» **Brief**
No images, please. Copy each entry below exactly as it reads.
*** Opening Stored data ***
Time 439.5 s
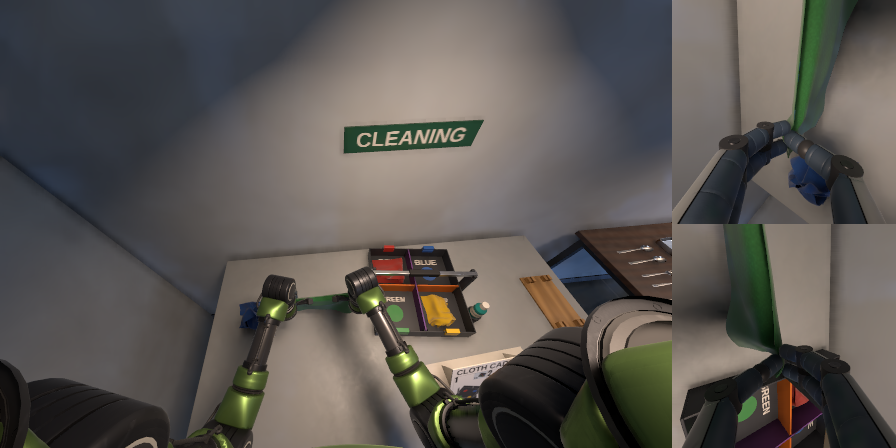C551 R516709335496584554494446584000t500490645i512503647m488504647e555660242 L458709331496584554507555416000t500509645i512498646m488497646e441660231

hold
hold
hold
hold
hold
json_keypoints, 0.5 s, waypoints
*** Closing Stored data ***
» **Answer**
Time 439.5 s
C551 R516709335496584554494446584000t500490645i512503647m488504647e555660242 L458709331496584554507555416000t500509645i512498646m488497646e441660231

hold
hold
hold
hold
hold
json_keypoints, 0.5 s, waypoints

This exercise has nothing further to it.